The saw screeched again and planks moved into the chasm of the sharp-tonged monster. The monster was insatiable until evening, when the daylight was failing.

The tedious shifts followed each other afresh. Five days a week.
Weekends consisted in angling, outdoor smoking at the house and sour beer.

He got married. Brought his wife into the small room he lived in, where a mine lamp was looking at the marital bed through a little window.
In daytime, he diligently fed the screeching monster. In the evening, he was diligently fed.
Acquired certain manners of his dad: raise voice and crack a quarter-liter bottle of vodka on holiday.
Natasha also followed her mother… in width.

Sometimes strange fantasies, thoughts and visions haunted his dreams.
One dream was especially frequent: cryptic and catatonic.

He closes his eyes again and again and sees himself going across the yard, to the backside of summer kitchen to where there is an orchard and a cabinet with bottles of cooking gas.
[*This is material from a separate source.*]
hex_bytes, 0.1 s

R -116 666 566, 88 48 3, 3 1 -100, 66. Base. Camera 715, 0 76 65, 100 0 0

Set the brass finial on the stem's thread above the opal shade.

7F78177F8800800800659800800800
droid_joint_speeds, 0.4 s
And there is another passage at the cabinet, with another door.
He opens this second door and discovers a manhole, which leads somewhere in the basement, and the air that comes from there is warm, even hot, damp and salty, like that on the Azov Sea, in Urzuf, where he had once been in his childhood with his dad.
And mild light shimmers from there. Sandie penetrates there, nips in and gets stuck. Tries to wriggle way further, squeeze inside, where light opalizes from tourmaline to emerald, but he cannot do it.
He desperately twitches, sometimes even childishly sobs and at that moment usually wakes up: the alarm clock goes off or Natasha gives him a poke in the ribs: “Hey, zinger, calm down, you’re too peppy! Go back to sleep!”

But the dream became a frequent visitor. Haunts him without mercy.
And, strangely enough, it became the only genuine thing in life, the dearest and most valuable. Actually a silly dream, but heart-pounding for some reason.
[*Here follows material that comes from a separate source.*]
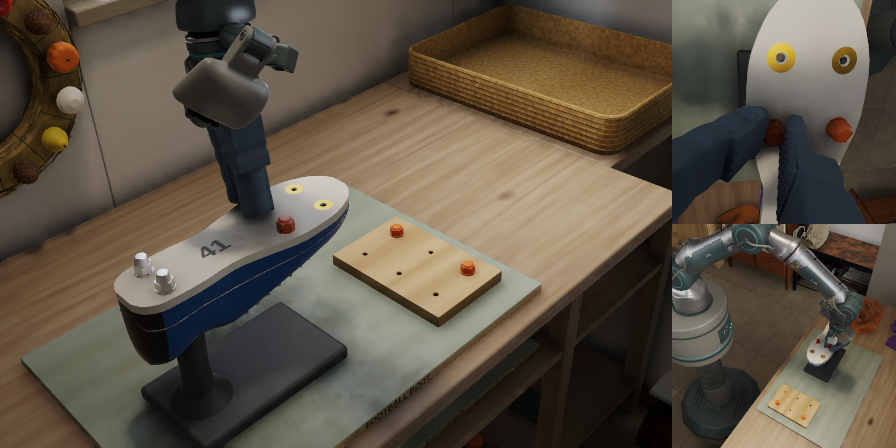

Once he dreamed to have almost entirely shimmied down. And felt light and tender hands to stroke him and pull on, to caress and lull, and it was as sweet and happily as it was bitter after waking up.
It was still dark morning, when he came to the cabinet in the summer kitchen, where “propane-butane” was stenciled in red paint and where a red pipe went through the window to the stove.
He got down to his knees and groped about the wall in faltering hope: what if it’s not a dream? What if it’s true?
But it was quite common wall with the scaled off ochre paint.
Very often, a sort of silent reflection seized him, withdrawal, thick and irksome, so much so that hails did not come home to him.

But if in his house he could sink into this silent reverie, spotting an opportunity, at work Mikhalych’s angry bark was immediately heard: “Hey, think fast, you fucker!”
And again, the plank was thrown into insatiable monster’s chasm. Plank, cradle, screech, chip, Mikhalych. Plank, cradle, screech, chip, Mikhalych.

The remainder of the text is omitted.